Anísio Mello |
Escrevi este texto para encaminhar um novo livro de Anísio Mello, a ser editado - assim espero, assim seja - pela Academia Amazonense de Letras, da qual Mello foi membro efetivo.
Não tenho como desassociar o Chá do Armando do homem de tantos instrumentos (pintor, escultor, poeta, crítico, músico, contista, folclorista e, ainda, jornalista e inventor, segundo o “inventariante” Artur Engrácio), o multiartista Anísio Mello (1927-2010). Conheci-o mais amiúde quando aquela confraria lítero-cultural-filosófica (de cunho beberativo), abrigou-se na residência dele, situada na avenida Joaquim Nabuco, em frente à Beneficente Portuguesa. O endereço em si assustava, porém, a camaradagem do anfitrião fazia superar as carências, as penúrias do casarão secular.

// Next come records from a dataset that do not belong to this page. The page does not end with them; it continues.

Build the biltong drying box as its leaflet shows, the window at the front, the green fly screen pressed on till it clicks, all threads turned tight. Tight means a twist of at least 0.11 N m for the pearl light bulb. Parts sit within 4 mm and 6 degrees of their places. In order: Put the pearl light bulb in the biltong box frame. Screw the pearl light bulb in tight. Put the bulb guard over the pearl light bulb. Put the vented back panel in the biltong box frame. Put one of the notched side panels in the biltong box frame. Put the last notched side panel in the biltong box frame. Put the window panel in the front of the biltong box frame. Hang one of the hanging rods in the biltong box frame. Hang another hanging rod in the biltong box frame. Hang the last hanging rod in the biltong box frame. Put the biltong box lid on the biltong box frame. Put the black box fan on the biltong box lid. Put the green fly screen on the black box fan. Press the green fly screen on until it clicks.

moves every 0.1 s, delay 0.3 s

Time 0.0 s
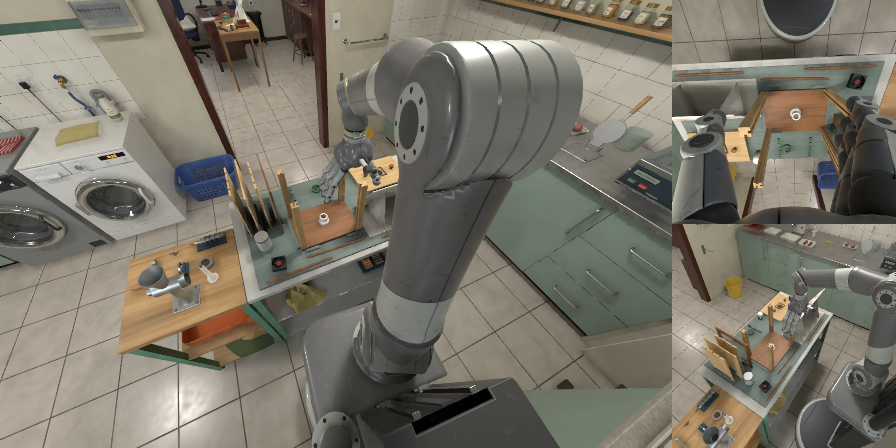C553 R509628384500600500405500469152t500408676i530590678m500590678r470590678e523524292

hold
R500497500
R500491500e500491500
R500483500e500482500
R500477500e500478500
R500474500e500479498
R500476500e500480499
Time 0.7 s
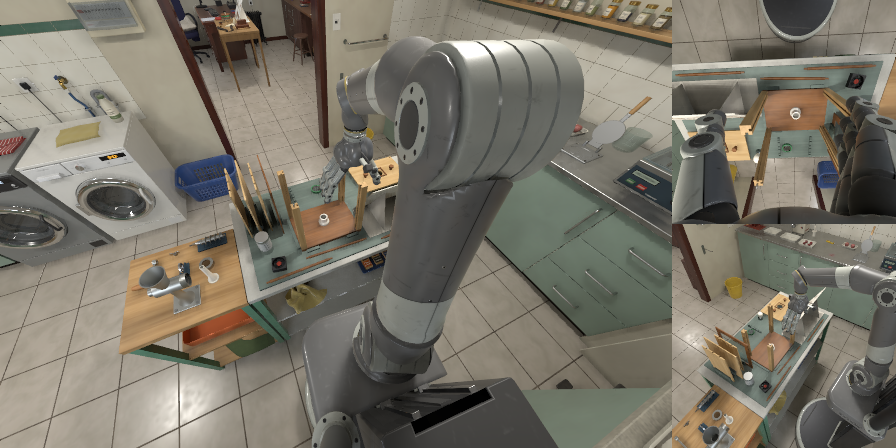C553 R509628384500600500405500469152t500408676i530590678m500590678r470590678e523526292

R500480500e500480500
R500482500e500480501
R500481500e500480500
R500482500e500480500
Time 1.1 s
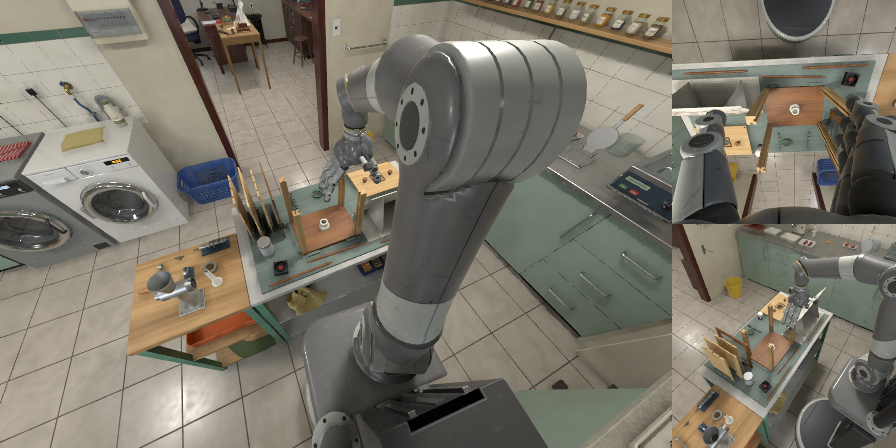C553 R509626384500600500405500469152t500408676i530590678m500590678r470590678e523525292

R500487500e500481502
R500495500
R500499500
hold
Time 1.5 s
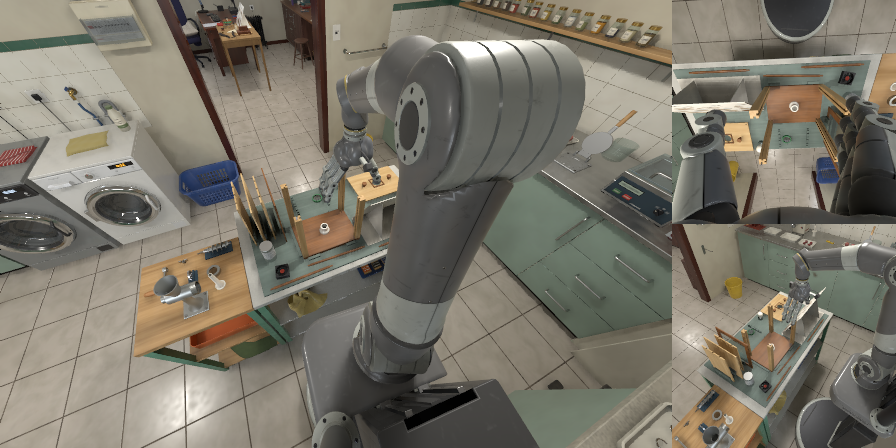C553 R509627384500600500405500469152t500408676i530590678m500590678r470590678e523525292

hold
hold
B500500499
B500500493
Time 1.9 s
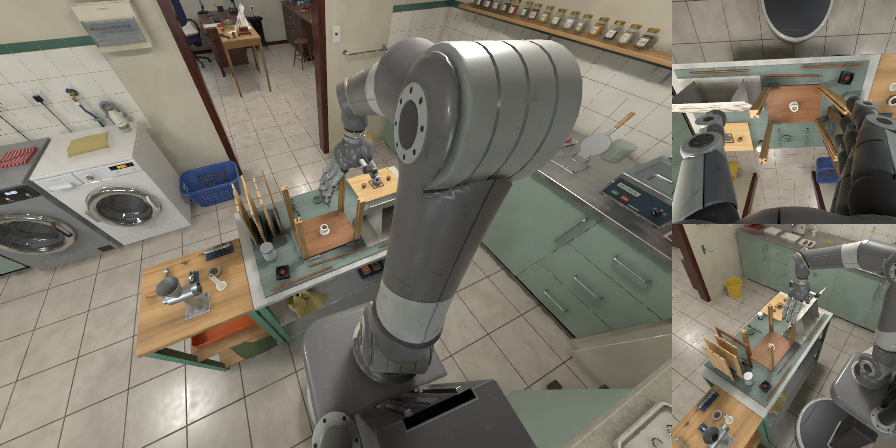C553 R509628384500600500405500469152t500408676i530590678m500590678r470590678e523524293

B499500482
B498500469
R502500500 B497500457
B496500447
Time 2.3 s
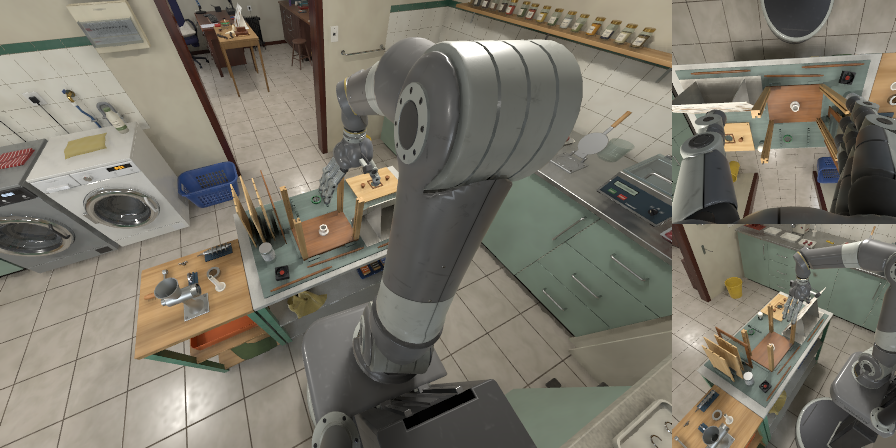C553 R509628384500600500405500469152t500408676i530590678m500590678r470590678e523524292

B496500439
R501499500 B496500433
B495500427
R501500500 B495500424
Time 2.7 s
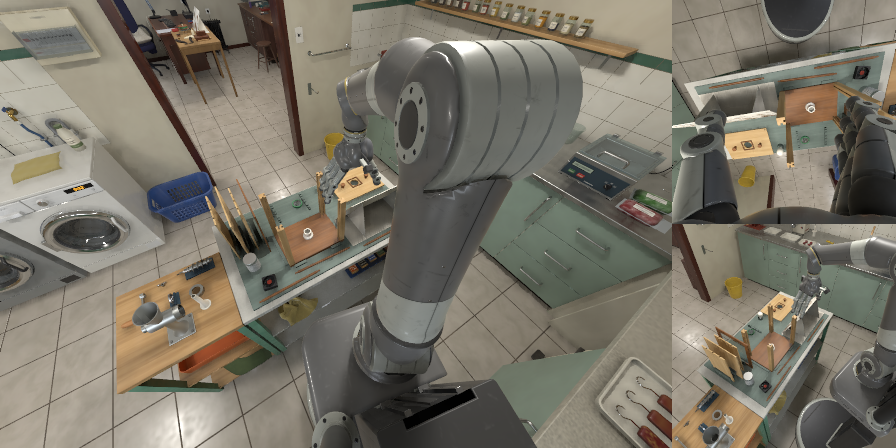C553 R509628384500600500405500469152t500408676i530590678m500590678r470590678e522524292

Anísio Mello observa sua tela exposta na Casa do Artista |
Rotineiramente servido à noite de sexta-feira, lá pelas tantas, o eflúvio alcoólico consentia aos chazistas superar os fantasmas multifaces para imunes, confraternizar com os anjos e os artistas de vários matizes que por ali desfilavam. De igual modo, semanalmente revíamos do dono da casa as composições artísticas e melódicas; as histórias de sua família e dos habitantes da floresta; sua produção em prosa e verso; os livros lançados e os "prometidos"; o jornal Folha do Norte, editado em São Paulo (SP) e o desastre do seringal em Eirunepé (AM). Enfim, a pujante saga do imortal Anísio Mello, que continuamente retemperava os partícipes do Chá e de quantos frequentaram sua residência.
Chazista (seguidor do Chá) militante, eu me converti em seguidor emérito do mestre da Escola de Artes Ester Mello (fundada por sua mãe, que Anísio fez funcionar até sua morte). E, porque residíamos próximos, foi dessa outra maneira que me tornei habitué de seu empoeirado acervo. Empoeirado, porém inestimável!
Nada daquela desorganização, todavia, me surpreendia, afinal me ufano de minha fortuna em tais ambientes, e naquele também fui inegavelmente bem-sucedido. O tratamento da doença que acometeu Anísio Mello, em seus derradeiros momentos, levou-o à hospitalização. De modo lamentável, não houve recursos medicinais capazes de reverter o quadro, assim, para meu pesar, na tarde do domingo, 11 de abril de 2010, estava morto o admirável elaborador de tantas belezas. Empenhei-me tanto no velório quanto no sepultamento.Então, retornei ao acervo do extinto.
Espanadas as teias de aranha e a poeirada, deparei-me com preciosidades, com relíquias que o descaso, o infortúnio condenava ao entulho da cidade. Aqui é o momento de registrar um “salutar” pecado: levei do desprezado acervo o quanto pude. Ao inventariar o butim, relacionei ao menos quatro projetos de livro. E, no intuito de expiar a minha infração, já retirei das sombras dois desses propósitos: o primeiro foi Convite à Poesia, em 2011, inaugurando as Chá do Armando edições e lembrando o primeiro ano do desaparecimento do seu autor. O outro foi Hemetério Cabrinha, poeta, que as edições do Governo do Estado e a Secretaria de Cultura deram vida, em 2015.
Enfim, diante dessa mobilização, sinto-me indultado pelo delito confesso. No entanto, em favor de Anísio Mello, há dois projetos em elaboração: Óscar Ramos, diretor do Museu da Cidade, organiza uma amostra do material reconhecido. E, no próximo ano, décimo de sua morte, já aparelho, associado ao chazista Nonato Braga, uma exposição com o quanto de seu arsenal artístico ainda existe.